Posted 07 January 2019 - 11:29 PM

Quantum Computation Preliminaries- Hilbert Spaces (Part 2)

Here is a LaTeX version of this tutorial, which will be easier to read.
Attached File  Linear_Algebra.pdf (186.05K)
Number of downloads: 46

In this tutorial, we continue introducing mathematical preliminaries necessary to discuss quantum computation. The goal of this tutorial is to introduce notions from linear algebra, including Hilbert spaces, orthonormal bases and the Gram-Schmidt orthonormalization procedure. This tutorial assumes knowledge of abstract linear algebra at the undergraduate level, such as outlined in the linear algebra tutorials here or in the text of Friedberg, Insel, and Spence. Some familiarity with basic group theory will also be helpful.


Linear Algebra

Introduction

Linear algebra is the core mathematical tool for quantum computation. In order to model physical systems like qubits, we use a specific type of vector space known as Hilbert space, which has useful geometric properties. Namely, a Hilbert space is a complete metric space, which is a useful property to have later when we wish to approximate certain operators, like the Quantum Fourier Transform. We will also introduce the notion of an orthonormal basis. Using an orthonormal basis to represent vectors is quite useful in quantum computation, as the inner product of two orthogonal vectors is 0. This property is quite useful in simplifying key calculations in quantum algorithms and their proofs of correctness. The fact that an orthonormal basis consists solely of unit vectors is also desirable, as the basis vectors are all quantum states. We conclude with the Gram-Schmidt orthogonalization procedure, which allows us to construct an orthonormal basis from an arbitrary basis.


Hilbert Spaces

Definition (Hilbert Space)
A Hilbert space H is a vector space over the field F = R or F = C that has an inner product < . | . > : H x H -> F satisfying the following. For every u, v, w in H and any k in F, we have:
  • Linearity in the Second Argument: < u|v + kw> = < u|v> + k< u|w >.
  • Conjugate Symmetry: < u | v > = < v |u >^{*}.
  • Positive Semidefiniteness: < u, u > >= 0, with < u, u > = 0 if and only if u = 0.

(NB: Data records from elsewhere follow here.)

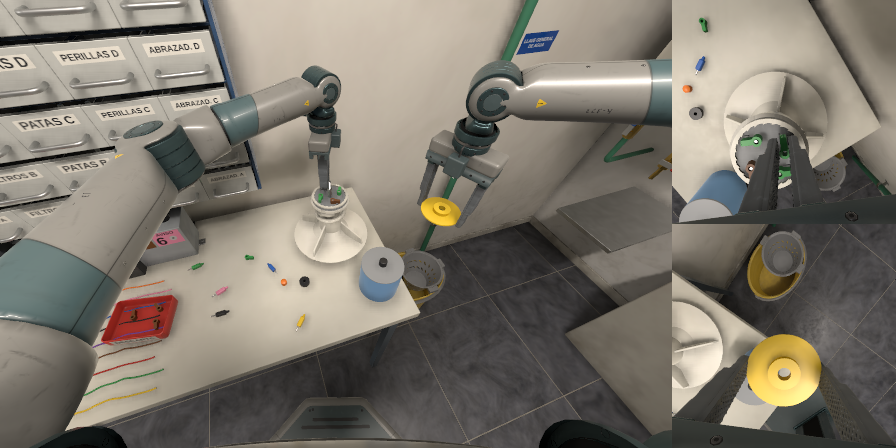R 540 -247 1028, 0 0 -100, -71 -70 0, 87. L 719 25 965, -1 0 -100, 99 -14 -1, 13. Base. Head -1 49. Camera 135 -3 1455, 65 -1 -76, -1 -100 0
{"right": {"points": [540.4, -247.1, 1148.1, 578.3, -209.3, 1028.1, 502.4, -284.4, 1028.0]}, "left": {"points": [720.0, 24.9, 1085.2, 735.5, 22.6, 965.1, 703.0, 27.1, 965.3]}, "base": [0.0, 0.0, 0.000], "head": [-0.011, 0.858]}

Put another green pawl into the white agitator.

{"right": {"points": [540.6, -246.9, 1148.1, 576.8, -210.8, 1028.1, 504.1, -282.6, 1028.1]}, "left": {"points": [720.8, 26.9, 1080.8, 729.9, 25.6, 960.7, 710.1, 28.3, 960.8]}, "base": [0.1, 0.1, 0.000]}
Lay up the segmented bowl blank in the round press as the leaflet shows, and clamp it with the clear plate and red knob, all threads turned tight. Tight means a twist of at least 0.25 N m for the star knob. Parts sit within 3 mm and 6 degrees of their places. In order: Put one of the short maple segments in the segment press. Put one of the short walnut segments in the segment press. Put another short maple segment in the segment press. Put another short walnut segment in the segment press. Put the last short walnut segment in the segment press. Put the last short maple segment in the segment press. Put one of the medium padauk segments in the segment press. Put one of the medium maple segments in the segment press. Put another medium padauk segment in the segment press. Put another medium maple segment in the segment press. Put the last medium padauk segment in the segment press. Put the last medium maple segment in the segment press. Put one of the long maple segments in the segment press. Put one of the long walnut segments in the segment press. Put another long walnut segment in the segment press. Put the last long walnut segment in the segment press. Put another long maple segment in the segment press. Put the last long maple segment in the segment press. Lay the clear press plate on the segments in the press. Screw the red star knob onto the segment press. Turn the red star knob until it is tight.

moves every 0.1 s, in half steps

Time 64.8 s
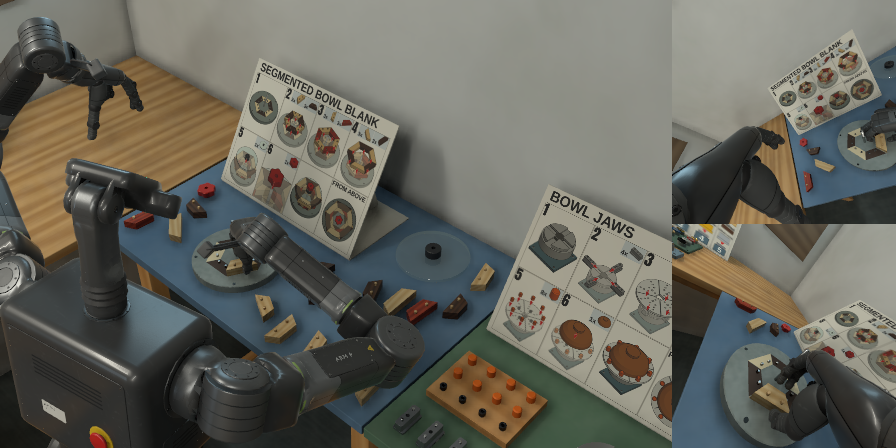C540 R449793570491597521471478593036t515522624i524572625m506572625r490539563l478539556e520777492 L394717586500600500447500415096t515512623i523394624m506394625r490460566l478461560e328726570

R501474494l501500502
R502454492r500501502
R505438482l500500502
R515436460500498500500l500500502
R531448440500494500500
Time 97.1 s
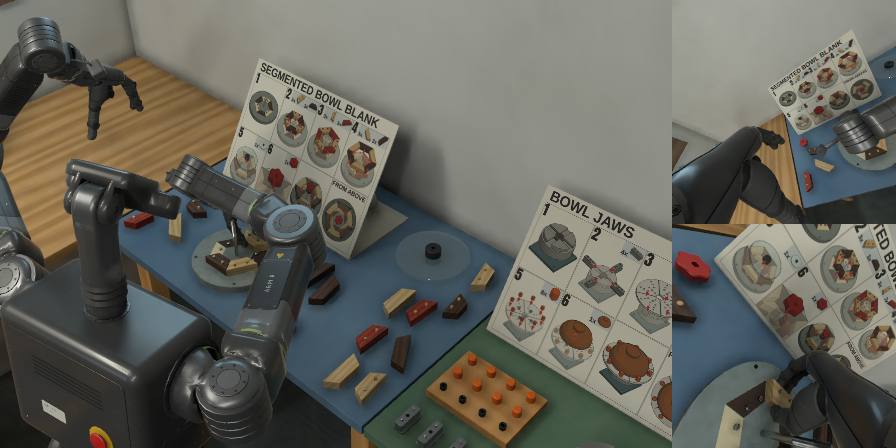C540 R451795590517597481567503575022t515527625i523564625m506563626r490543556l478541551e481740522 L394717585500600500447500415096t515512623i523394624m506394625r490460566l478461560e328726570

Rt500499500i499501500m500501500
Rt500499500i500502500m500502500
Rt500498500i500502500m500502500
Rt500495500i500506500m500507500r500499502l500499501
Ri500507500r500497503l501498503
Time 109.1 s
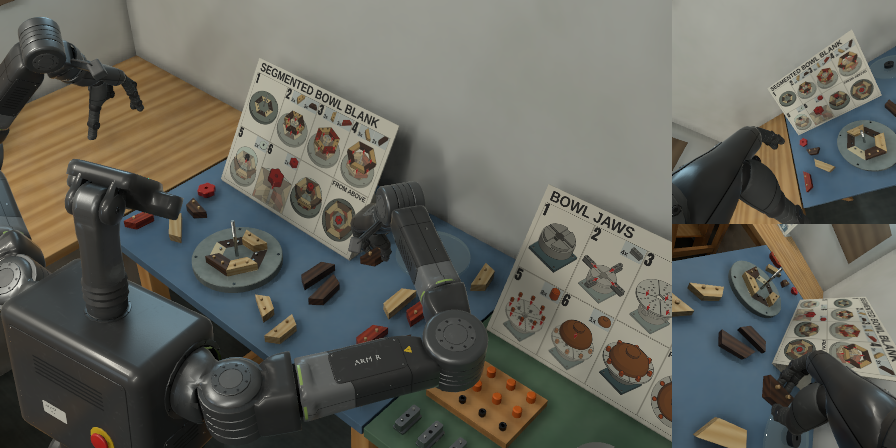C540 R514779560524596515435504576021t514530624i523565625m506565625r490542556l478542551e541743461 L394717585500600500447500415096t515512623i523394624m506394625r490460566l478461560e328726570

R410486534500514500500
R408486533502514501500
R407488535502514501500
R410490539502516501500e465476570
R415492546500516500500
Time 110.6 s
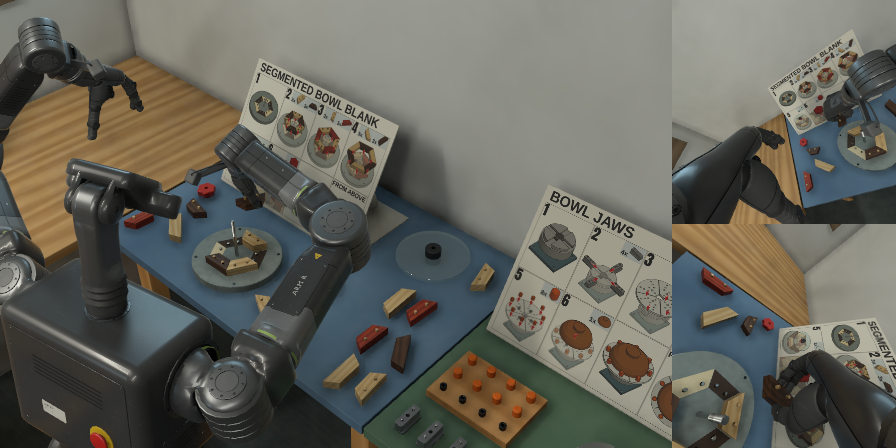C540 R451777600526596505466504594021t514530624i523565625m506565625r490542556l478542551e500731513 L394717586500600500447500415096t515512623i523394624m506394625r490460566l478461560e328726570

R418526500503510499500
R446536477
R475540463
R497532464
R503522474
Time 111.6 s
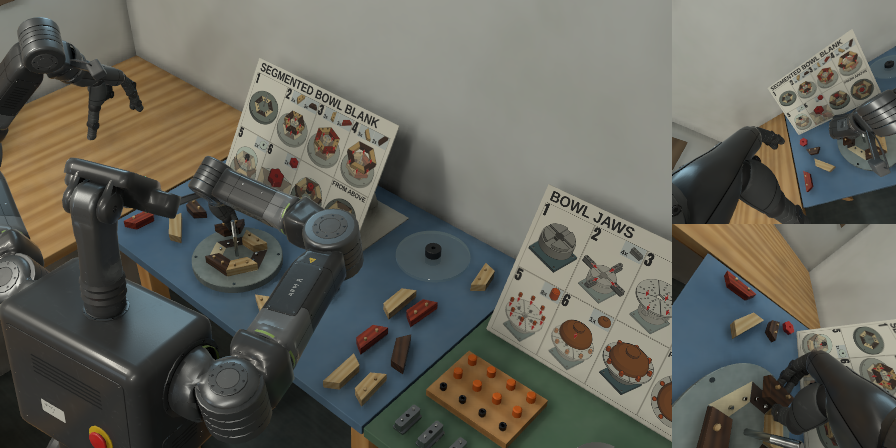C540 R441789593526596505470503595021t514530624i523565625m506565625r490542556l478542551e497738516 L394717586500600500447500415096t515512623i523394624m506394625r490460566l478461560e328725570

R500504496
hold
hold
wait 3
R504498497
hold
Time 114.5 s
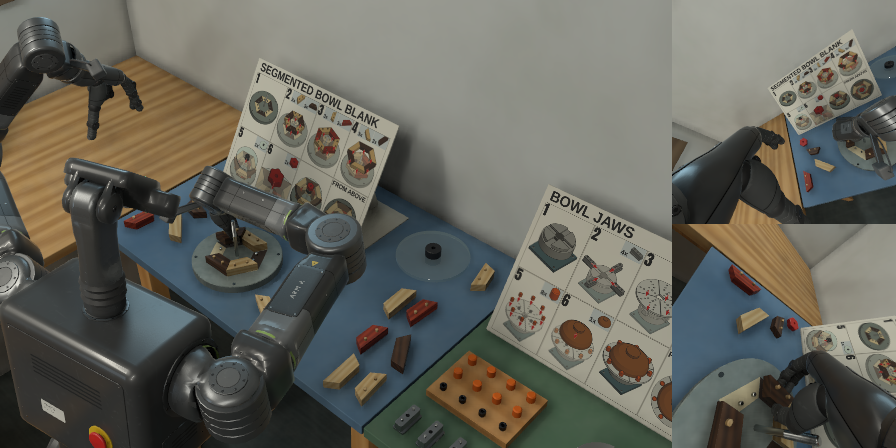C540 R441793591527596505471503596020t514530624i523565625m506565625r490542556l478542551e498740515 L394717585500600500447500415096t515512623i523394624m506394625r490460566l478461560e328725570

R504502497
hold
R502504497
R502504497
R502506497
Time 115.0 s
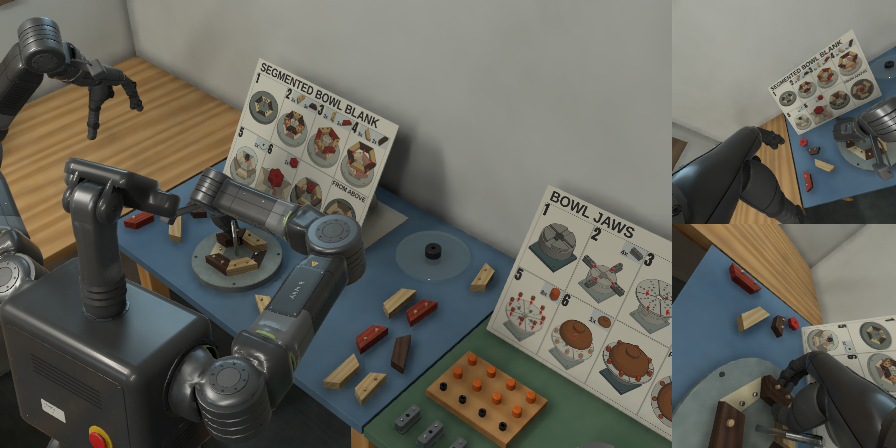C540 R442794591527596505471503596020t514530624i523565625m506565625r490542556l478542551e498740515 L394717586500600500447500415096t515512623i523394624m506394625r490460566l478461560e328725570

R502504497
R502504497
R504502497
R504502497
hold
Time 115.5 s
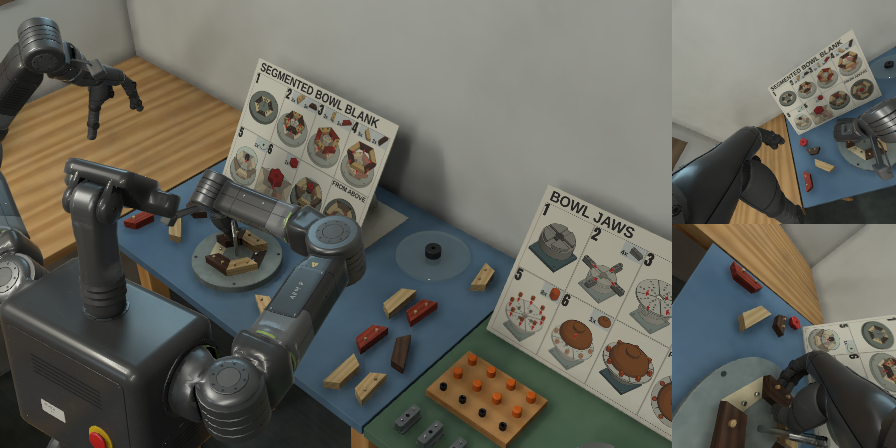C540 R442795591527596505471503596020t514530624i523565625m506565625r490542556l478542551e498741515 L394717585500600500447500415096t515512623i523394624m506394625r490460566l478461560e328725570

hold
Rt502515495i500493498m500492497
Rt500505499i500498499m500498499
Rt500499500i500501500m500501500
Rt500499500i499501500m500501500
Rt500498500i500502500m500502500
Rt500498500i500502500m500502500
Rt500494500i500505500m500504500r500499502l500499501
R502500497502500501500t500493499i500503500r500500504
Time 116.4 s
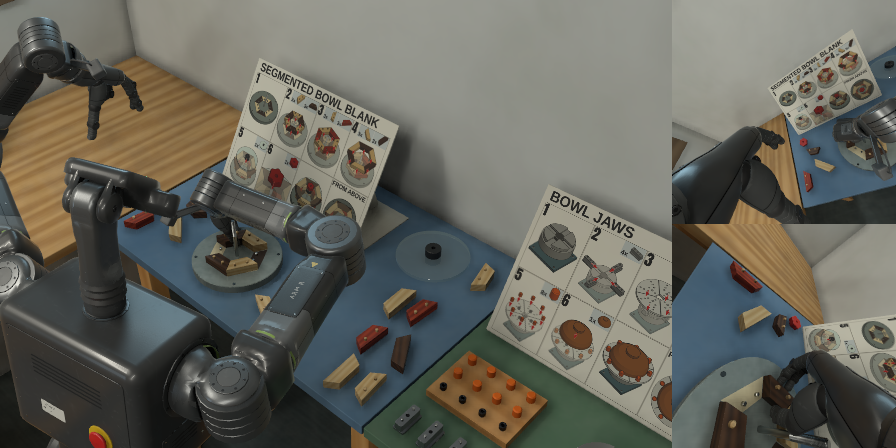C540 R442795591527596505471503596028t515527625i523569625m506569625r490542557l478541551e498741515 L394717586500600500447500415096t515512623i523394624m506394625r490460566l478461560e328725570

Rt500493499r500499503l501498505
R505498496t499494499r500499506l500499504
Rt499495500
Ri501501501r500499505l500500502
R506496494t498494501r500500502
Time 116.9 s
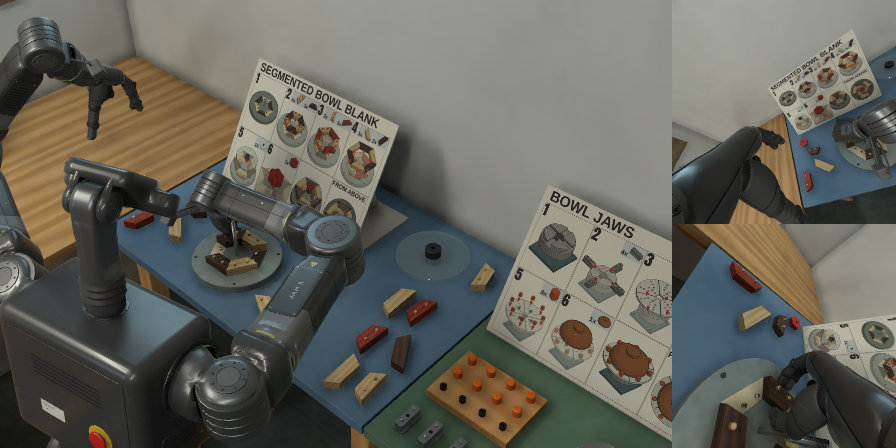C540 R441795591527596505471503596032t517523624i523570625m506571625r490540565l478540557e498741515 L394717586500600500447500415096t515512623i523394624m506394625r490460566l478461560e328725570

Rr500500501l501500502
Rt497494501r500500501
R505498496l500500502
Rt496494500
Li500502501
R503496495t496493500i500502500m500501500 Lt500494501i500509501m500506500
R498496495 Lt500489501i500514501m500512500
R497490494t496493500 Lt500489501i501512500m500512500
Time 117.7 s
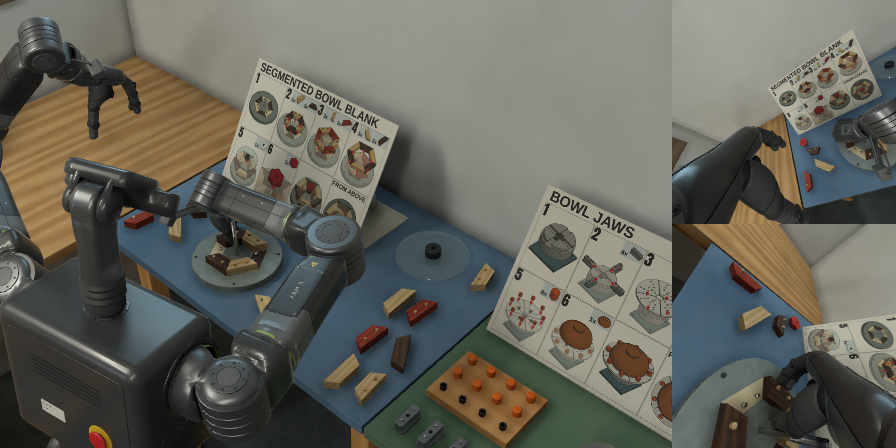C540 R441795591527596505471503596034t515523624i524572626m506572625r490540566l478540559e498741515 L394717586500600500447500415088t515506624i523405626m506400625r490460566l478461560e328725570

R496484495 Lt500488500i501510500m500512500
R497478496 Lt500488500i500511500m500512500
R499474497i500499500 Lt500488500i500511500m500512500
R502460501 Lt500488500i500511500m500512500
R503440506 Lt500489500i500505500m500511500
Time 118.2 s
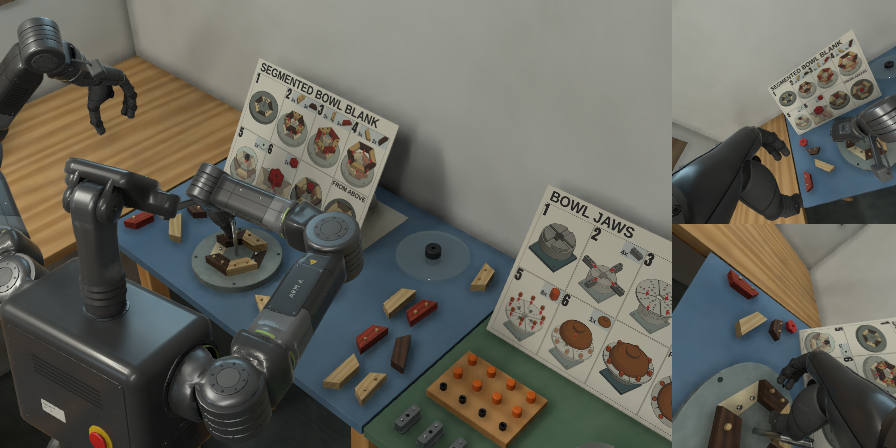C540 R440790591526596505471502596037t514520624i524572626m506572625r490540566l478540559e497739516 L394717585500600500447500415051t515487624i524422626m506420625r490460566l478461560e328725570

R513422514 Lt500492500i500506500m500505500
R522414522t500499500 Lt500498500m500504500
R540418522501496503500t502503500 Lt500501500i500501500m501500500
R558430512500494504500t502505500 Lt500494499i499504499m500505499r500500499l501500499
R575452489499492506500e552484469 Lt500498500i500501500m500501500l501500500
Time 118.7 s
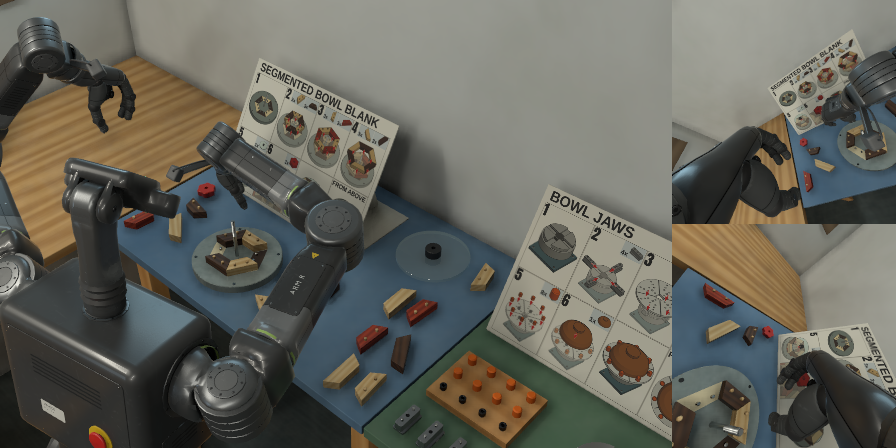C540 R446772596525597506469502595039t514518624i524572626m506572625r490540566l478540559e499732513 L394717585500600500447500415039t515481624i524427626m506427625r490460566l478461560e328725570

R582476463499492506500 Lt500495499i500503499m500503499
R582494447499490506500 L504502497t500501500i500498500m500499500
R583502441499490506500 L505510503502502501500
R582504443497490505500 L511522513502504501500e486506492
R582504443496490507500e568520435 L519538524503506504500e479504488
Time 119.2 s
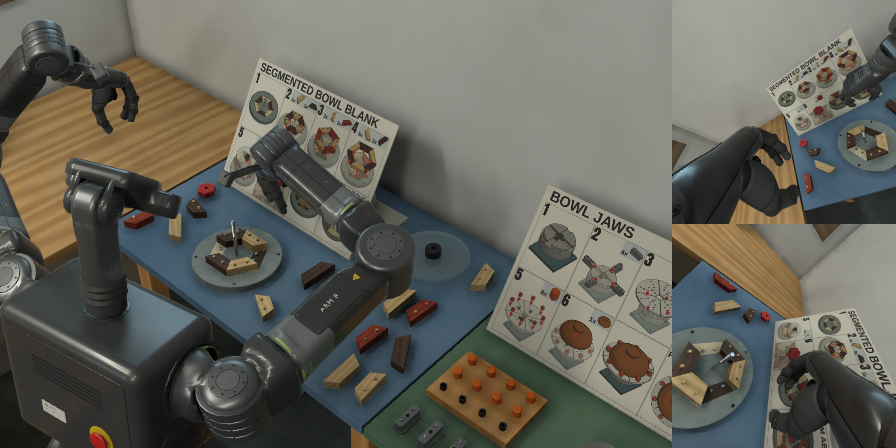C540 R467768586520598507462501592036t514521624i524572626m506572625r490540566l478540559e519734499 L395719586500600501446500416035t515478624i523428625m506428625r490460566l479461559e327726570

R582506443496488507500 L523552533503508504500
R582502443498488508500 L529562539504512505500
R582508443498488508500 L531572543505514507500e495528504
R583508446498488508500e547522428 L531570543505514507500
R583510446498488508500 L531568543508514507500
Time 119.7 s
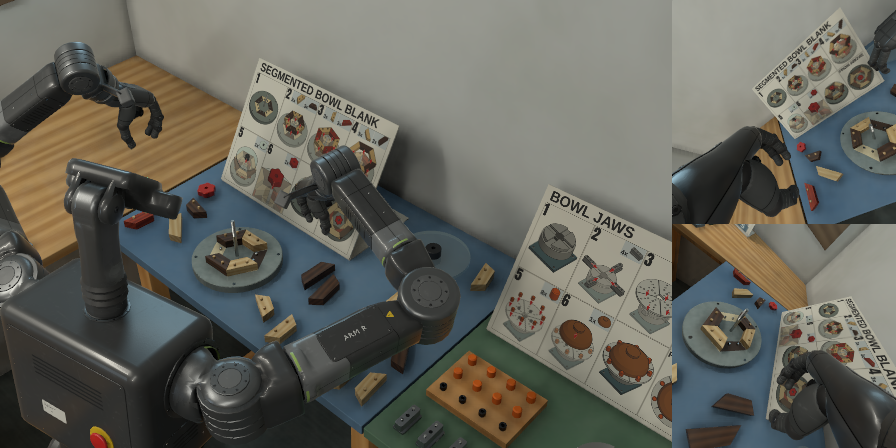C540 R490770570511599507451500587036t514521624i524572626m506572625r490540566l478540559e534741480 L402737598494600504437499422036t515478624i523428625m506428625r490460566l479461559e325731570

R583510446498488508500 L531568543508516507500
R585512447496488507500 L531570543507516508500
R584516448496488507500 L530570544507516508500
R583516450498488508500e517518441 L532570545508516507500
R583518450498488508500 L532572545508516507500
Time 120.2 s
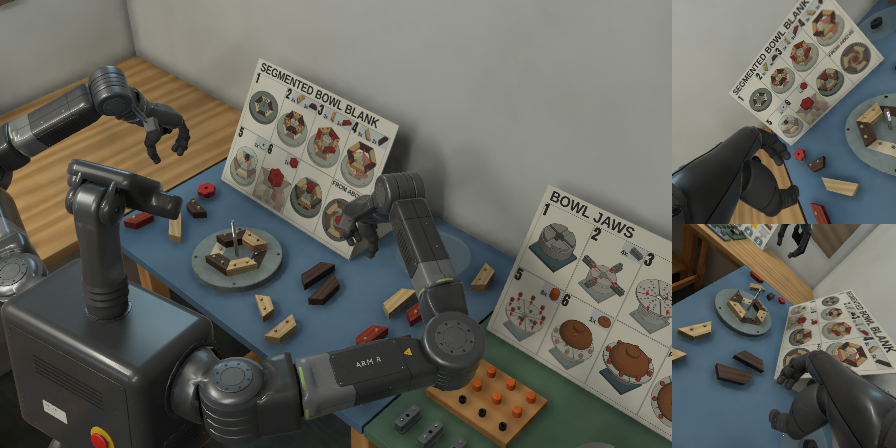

Remark: For the purpose of quantum computing, attention is restricted to complex Hilbert spaces. In particular, for quantum computation, only finite-dimensional Hilbert spaces are considered. Unless explicitly stated otherwise, we assume all Hilbert spaces are finite dimensional from here on out.

Lemma 2.1. Let H be a Hilbert space, and let u, v in H. We have that < u | v > in R.

Proof: Let z = < u | v >. By the definition of < . | . >, z is in C, so we may write z = a + bi for some a, b in R. As < . | . > is conjugate symmetric, we have that a + bi = z = z* = a - bi. Necessarily, b = 0. So z in R. QED.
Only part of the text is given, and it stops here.